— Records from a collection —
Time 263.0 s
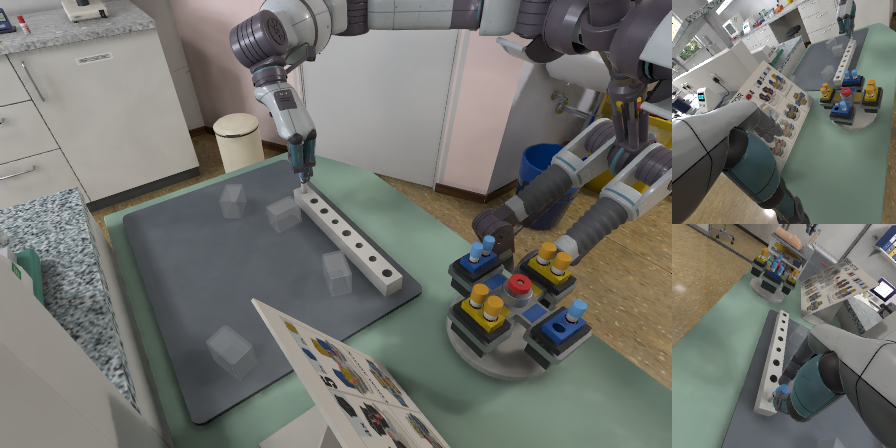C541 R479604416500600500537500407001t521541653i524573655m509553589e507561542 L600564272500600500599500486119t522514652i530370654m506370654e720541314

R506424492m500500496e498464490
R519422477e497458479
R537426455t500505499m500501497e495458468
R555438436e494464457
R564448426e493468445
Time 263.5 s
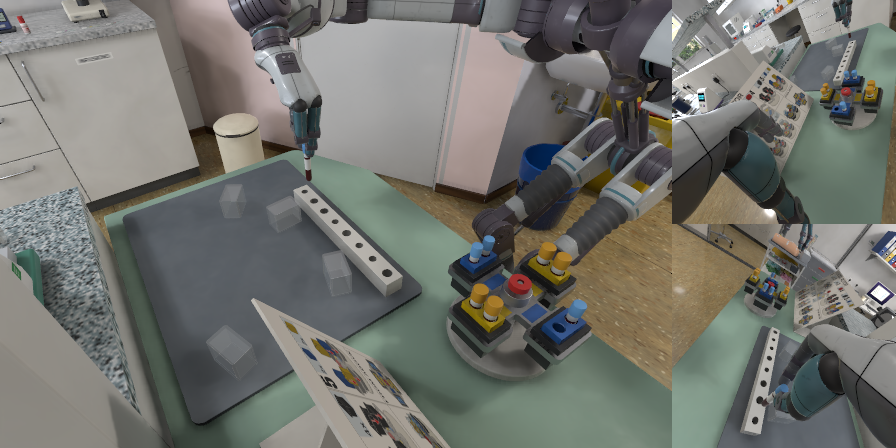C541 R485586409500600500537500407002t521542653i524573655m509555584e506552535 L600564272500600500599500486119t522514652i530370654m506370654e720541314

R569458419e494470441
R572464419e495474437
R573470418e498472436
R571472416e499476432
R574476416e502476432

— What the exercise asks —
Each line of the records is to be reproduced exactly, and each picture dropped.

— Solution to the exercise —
Time 263.0 s
C541 R479604416500600500537500407001t521541653i524573655m509553589e507561542 L600564272500600500599500486119t522514652i530370654m506370654e720541314

R506424492m500500496e498464490
R519422477e497458479
R537426455t500505499m500501497e495458468
R555438436e494464457
R564448426e493468445
Time 263.5 s
C541 R485586409500600500537500407002t521542653i524573655m509555584e506552535 L600564272500600500599500486119t522514652i530370654m506370654e720541314

R569458419e494470441
R572464419e495474437
R573470418e498472436
R571472416e499476432
R574476416e502476432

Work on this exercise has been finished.